我开始沿着马路一直往前走,没有目的,就是想动一动,好像只要走得够快就能把这件事甩掉似的。路过一家理发店的时候,玻璃窗上映出了我的样子,我停下来看了看,镜子里的我完整得很,头发乱糟糟的,T恤皱巴巴的,跟平时一模一样,就是没有那个应该跟在脚后跟的黑东西。理发店的老板娘探出头来问我剪头发吗,我说不剪,她就缩回去了。我盯着玻璃里的自己看了很久,忽然觉得这张脸变得陌生起来,五官还是那些五官,但组合在一起就像一个我不认识的人。也许从某种意义上来说,没有了影子的人确实已经不是原来那个人了,就像一本书缺了扉页,你说它还是那本书吧,好像也对,但总觉得少了点什么,少的那一点恰恰是最说不清道不明的东西。

后来我走到了一座桥上,桥下面是条河,河水浑浊泛绿,漂着些枯枝烂叶。我趴在栏杆上看水面,心想这下总能看到倒影了吧,结果水面上清清楚楚地映着天空和云朵,还有桥的另一侧,唯独我趴着的那一块什么都没有,就像有人在水面上挖了一个洞,刚好是我身体的形状。这个发现让我后背一阵发凉,但同时又涌上来一种奇怪的兴奋感,像是偷吃了禁果的小孩,明知道不对劲却忍不住想继续探索下去。我从口袋里摸出一根烟点上,烟雾从我嘴里吐出来,飘飘荡荡地散在空中,我看着那团灰色的雾,忽然觉得它比我有存在感多了,至少它还有个形状,还会慢慢消散,而我连个影子都留不下。

就在这时候,我看见远处走过来一个人,穿着一件黑色的风衣,在这三十多度的天气里显得格格不入。

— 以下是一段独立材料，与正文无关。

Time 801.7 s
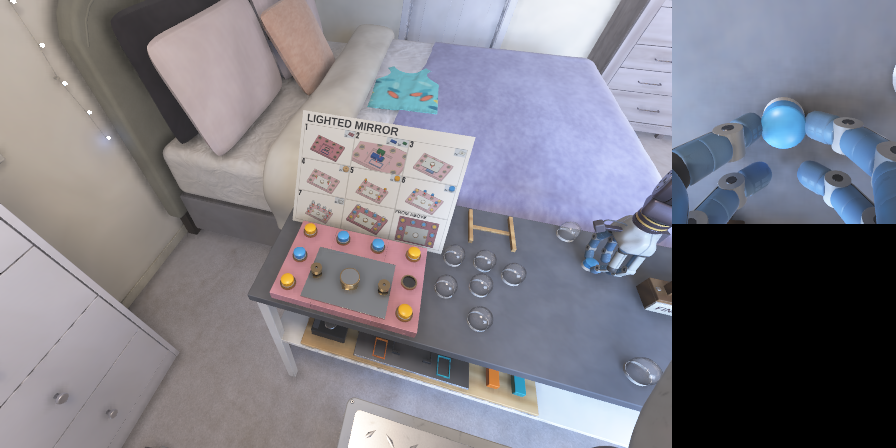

他走路的姿势很奇怪,每一步都像是在丈量什么,脚尖先落地,然后脚跟缓缓放下,节奏均匀得像个节拍器。等他走近了我才发现,他没有脸。不是那种戴了面具或者被烧伤后的没有脸,而是整张脸就是一片平滑的皮肤,没有眼睛鼻子嘴巴,光溜溜的像一个剥了壳的鸡蛋。我当时的第一反应居然不是害怕,而是松了一口气——终于遇到一个比我更不正常的人了。他停在我面前大概两米的地方,我能感觉到他在“看”我,虽然我不知道他用什么来看,但他的方向确实是冲着我来的。我们就这样对峙了大概十几秒钟,空气安静得能听见河水流淌的声音,然后他开口了,声音从他胸腔里直接传出来,闷闷的,像是隔着几层棉被在说话。他说:“你丢了。”我说我知道,我影子丢了。他说不是,是你把自己丢了。我说你能不能说得明白点,我最烦这种打哑谜的说话方式。他没接我的话茬,而是转过身指了指河对岸的一片建筑工地,那里有几栋还没完工的大楼,钢筋水泥裸露在外面,塔吊高高地悬在半空中。他说:“你看那些楼,它们也没有影子。”我顺着他的方向看过去,确实,在正午的阳光下那些大楼投下了长长的阴影,他说的是对的,但它们明明有影子啊。他好像看出了我的疑惑,又说了一句:“那不是它们的影子,那是它们还没建完的部分投射在地上的空缺。”